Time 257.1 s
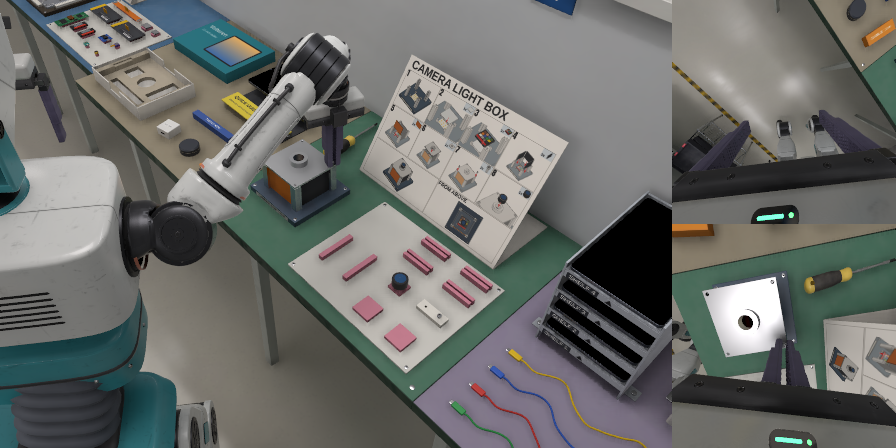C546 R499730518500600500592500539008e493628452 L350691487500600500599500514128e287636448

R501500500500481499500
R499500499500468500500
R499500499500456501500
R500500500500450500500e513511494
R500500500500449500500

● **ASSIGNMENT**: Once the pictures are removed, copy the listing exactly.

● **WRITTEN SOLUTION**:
Time 257.1 s
C546 R499730518500600500592500539008e493628452 L350691487500600500599500514128e287636448

R501500500500481499500
R499500499500468500500
R499500499500456501500
R500500500500450500500e513511494
R500500500500449500500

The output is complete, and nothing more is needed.